Substructure Search From Scratch in Java Part 1 - The Atom Mapping Problem

One of the most important capabilities in cheminformatics is mapping the atoms of a query structure onto the atoms of a target structure. Although useful in itself, the main value of atom mapping comes from the software that gets built on top of it: exact structure comparators, substructure search systems, and query atom/bond search systems such as SMARTS. The fundamental nature of atom mapping means that correctness, efficiency and adaptability are essential features of a good mapping implementation. Recently, a D-F article made the case that atom mapping software written in Java needs to be Java-centric to achieve these goals. This article, the first in a series that describes a complete substructure search system written in Java, takes the first step by offering some simple interface definitions and code for the atom mapping problem.

The Problem

Given a query molecule (query) and a target molecule (target), our atom mapping software needs to find ways to match the atoms of query onto target such that the mapping describes a substructure embedded in target. The software might stop at one mapping, continue on to find all of them, or stop at some point in the middle. It all depends on the specific cheminformatics problem we're trying to solve.

The Recursive Function

Our implementation will gradually build up an atom mapping by traversing the atoms of query in depth-first order and trying to map each found atom onto an atom in target. At each step in the process, we will have a partial atom map that maps some of the atoms in query onto target. That map, and any other information needed to complete the analysis will be kept in an instance of a class implementing the State interface.

A State will be manipulated by a recursive method, mapFirst that returns when the first atom map is found:

// create a list to hold atom maps
List<Map<Atom, Atom>> maps = new ArrayList<Map<Atom, Atom>>();

// create initial state
State state = ...; 

boolean mapFirst(State state)
{
  if (state.isDead())
  {
    return false;
  }

  if (state.isGoal())
  {
    maps.add(state.getMap());

    return true;
  }

  boolean found = false;

  while (!found && state.hasNextCandidate())
  {
    Match candidate = state.nextCandidate();

    if (state.isMatchFeasible(candidate))
    {
      State nextState = state.nextState(candidate);
      found = mapFirst(nextState);

      nextState.backTrack();
    }
  }

  return found;
}

Comparison of the mapFirst method to the pseudocode VF algorithm Match procedure given in the previous article shows some similarities. In fact, something similar to the mapFirst method forms the basis of many atom mappers in use today.

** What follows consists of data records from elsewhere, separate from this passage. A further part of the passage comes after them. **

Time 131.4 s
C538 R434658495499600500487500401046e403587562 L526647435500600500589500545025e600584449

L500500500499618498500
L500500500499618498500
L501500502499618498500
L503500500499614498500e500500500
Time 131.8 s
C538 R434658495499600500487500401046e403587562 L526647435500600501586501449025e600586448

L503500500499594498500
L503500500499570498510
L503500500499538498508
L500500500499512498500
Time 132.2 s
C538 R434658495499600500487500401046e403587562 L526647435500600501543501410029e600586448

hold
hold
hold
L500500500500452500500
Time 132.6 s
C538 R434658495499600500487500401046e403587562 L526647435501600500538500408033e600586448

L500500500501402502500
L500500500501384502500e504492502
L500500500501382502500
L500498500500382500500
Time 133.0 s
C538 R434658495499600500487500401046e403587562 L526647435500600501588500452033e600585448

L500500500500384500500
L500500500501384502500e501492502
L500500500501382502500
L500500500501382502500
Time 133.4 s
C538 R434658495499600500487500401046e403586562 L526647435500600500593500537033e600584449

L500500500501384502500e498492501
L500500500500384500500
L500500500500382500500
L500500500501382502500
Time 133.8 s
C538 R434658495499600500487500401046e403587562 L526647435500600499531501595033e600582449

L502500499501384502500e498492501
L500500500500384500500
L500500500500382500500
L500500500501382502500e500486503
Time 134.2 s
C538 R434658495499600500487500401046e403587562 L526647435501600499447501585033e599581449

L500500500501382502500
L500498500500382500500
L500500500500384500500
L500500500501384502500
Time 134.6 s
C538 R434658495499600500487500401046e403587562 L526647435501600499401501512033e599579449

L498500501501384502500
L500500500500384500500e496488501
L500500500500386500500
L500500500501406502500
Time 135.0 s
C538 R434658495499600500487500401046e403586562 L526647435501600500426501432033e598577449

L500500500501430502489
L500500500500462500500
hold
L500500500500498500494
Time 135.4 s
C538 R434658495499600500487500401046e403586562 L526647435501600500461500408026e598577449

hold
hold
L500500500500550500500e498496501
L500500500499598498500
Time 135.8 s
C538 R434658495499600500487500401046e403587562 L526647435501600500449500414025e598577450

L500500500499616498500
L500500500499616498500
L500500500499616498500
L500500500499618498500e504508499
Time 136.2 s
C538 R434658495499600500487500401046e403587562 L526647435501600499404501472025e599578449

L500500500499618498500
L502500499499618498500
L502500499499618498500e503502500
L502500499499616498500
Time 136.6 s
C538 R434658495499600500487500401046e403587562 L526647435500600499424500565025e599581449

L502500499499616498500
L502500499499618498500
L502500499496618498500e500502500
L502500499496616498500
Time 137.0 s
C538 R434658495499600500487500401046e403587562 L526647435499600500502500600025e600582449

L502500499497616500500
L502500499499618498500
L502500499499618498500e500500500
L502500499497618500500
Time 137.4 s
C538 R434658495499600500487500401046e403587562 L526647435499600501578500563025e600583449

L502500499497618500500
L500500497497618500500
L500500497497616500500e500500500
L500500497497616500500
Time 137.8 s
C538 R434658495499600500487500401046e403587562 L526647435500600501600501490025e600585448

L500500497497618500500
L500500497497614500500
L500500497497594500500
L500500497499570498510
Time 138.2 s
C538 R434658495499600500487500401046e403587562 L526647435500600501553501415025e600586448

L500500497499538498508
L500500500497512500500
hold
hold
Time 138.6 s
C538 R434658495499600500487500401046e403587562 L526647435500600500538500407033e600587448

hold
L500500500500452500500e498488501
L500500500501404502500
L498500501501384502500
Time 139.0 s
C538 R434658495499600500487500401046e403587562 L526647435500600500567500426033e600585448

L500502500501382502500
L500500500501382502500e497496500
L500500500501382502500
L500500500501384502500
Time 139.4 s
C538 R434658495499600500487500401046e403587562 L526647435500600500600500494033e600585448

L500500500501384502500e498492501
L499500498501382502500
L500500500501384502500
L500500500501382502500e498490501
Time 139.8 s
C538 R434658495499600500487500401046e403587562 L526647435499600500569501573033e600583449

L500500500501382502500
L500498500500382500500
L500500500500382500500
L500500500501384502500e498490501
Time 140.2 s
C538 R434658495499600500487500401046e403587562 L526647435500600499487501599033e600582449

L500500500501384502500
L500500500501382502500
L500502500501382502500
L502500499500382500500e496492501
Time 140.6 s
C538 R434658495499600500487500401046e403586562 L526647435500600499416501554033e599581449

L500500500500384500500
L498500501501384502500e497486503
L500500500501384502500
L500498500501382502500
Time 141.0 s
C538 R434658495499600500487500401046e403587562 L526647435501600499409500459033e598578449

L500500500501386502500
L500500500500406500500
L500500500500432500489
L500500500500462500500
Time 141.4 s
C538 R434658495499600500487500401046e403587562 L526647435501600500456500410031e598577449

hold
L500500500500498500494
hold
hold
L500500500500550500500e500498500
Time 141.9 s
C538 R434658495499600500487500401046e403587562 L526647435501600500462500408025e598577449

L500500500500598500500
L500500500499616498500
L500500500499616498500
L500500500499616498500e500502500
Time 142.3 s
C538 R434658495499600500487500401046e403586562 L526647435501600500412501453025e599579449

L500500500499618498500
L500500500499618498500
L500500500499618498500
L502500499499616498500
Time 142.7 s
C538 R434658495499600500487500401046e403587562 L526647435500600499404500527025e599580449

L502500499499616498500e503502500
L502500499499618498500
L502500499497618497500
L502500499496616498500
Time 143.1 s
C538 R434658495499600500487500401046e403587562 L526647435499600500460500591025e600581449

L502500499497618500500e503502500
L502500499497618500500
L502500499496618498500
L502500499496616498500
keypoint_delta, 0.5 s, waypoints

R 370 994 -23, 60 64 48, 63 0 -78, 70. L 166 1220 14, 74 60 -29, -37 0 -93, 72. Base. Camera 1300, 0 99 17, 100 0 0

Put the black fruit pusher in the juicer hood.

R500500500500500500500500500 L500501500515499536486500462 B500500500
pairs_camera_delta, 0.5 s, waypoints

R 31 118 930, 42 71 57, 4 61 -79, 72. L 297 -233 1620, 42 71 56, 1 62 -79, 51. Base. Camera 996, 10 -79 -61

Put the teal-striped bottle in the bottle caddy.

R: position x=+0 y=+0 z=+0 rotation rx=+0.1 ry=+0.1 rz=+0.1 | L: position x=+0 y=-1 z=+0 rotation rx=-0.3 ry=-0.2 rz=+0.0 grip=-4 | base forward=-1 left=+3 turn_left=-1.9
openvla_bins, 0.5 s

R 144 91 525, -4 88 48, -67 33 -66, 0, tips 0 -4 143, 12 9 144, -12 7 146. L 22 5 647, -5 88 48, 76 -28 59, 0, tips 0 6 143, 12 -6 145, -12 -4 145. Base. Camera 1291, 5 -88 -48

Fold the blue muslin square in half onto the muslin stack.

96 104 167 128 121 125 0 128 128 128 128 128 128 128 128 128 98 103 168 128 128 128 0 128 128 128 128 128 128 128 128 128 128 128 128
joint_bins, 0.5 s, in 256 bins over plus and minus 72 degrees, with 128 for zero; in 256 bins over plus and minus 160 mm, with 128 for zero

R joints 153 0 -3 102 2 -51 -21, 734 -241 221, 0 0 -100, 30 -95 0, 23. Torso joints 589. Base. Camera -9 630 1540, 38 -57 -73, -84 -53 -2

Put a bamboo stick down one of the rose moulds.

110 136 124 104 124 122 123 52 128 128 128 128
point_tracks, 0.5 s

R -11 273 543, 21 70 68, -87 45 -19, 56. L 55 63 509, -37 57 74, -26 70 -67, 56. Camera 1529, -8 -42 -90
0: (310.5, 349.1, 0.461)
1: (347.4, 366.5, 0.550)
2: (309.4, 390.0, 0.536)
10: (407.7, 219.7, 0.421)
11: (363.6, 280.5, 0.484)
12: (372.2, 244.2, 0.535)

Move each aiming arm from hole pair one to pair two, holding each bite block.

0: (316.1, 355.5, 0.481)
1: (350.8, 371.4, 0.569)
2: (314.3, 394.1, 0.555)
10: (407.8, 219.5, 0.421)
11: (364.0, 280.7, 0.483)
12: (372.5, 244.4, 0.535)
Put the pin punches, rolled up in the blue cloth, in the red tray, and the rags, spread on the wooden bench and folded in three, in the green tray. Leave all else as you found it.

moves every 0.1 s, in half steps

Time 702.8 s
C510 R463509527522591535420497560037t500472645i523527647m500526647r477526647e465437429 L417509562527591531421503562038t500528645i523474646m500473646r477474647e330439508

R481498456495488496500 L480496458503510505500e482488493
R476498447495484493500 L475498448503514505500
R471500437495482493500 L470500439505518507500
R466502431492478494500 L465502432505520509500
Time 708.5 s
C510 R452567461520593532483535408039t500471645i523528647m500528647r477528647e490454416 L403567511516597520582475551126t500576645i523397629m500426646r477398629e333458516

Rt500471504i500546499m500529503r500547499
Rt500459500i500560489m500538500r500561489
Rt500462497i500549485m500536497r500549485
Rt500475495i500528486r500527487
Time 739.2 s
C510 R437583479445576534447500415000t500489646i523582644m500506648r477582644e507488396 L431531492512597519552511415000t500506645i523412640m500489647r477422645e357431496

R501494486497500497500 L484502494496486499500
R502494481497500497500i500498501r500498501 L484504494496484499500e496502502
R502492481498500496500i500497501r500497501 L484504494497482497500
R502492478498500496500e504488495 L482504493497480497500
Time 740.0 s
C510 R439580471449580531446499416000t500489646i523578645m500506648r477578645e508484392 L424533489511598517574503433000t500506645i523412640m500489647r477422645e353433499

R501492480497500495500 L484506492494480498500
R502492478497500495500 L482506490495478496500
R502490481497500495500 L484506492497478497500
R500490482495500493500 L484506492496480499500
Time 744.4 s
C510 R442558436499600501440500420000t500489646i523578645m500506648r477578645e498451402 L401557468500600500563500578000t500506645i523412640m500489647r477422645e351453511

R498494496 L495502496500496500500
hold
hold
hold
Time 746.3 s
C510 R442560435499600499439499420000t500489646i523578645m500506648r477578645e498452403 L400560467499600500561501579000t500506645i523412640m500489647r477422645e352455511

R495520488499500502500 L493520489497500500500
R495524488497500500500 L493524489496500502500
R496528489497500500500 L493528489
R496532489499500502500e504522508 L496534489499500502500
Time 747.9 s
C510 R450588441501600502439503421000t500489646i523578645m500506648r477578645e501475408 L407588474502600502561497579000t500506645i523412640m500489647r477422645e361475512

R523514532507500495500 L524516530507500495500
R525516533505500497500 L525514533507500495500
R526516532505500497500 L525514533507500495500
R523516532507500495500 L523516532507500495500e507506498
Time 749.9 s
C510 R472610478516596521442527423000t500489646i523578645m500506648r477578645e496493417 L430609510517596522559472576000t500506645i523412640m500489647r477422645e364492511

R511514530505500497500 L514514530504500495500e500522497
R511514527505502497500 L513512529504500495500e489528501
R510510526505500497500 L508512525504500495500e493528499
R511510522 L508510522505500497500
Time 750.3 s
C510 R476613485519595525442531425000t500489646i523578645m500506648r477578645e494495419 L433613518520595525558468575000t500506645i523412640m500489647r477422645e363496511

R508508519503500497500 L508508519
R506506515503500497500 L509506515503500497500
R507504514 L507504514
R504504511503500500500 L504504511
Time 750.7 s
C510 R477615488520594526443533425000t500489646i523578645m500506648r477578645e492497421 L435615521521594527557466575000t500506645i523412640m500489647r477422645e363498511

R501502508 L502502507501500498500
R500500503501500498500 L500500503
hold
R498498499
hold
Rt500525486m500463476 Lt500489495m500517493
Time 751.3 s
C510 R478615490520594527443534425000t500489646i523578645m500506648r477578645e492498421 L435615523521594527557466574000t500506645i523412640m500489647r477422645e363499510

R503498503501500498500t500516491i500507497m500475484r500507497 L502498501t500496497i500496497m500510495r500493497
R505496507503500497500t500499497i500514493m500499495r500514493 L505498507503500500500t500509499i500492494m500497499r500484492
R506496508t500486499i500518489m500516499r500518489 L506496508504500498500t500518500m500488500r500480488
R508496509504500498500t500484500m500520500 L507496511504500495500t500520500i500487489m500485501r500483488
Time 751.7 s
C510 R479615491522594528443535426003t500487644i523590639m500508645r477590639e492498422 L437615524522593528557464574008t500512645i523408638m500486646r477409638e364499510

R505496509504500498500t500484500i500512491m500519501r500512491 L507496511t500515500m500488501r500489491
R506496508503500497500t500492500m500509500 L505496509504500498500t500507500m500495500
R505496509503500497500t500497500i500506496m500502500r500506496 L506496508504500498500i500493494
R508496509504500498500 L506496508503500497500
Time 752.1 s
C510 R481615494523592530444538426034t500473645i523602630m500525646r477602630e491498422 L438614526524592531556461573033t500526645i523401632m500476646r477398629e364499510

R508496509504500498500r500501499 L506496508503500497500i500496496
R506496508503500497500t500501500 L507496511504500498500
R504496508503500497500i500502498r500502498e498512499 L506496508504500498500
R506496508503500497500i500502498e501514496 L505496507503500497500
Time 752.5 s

Although it may be clear from the code, it's worth re-iterating that each time mapFirst is recursively called, an attempt is made to branch off a new State that maps an additional pair of atoms from query to target. If that branch leads to a possible solution, it's followed. Otherwise the next possible mapping is explored.

The State Interface

The recursive mapFirst method determines all of the methods the State interface needs to define:

public interface State
{
  /**
   * Returns the current mapping of query atoms onto target atoms.
   * This map is shared among all states obtained through nextState.
   */
  public Map&lt;Atom, Atom&gt; getMap();

  /**
   * Returns true if another candidate match can be found or
   * false otherwise.
   */
  public boolean hasNextCandidate();

  /**
   * Returns the next candidate match.
   */
  public Match nextCandidate();

  /**
   * Returns true if the given match will work with the current
   * map, or false otherwise.
   */
  public boolean isMatchFeasible(Match match);

  /**
   * Returns true if all atoms in the query molecule have been
   * mapped.
   */
  public boolean isGoal();

  /**
   * Returns true if no match will come from this State.
   */
  public boolean isDead();

  /**
   * Returns a state in which the atoms in match have been
   * added to the current mapping.
   */
  public State nextState(Match match);

  /**
   * Returns this State's atom map to its original condition.
   */
  public void backTrack();
}

Finally, State uses an instance of the Match class:

public class Match
{
  private Atom query;
  private Atom target;

  public Match(Atom query, Atom target)
  {
    this.query = query;
    this.target = target;
  }

  public Atom getQueryAtom()
  {
    return query;
  }

  public Atom getTargetAtom()
  {
    return target;
  }
}

Conclusions

With just a few lines of Java, we've managed to reduce the fundamental cheminformatics problem of atom mapping to the far simpler problem of implementing the State interface.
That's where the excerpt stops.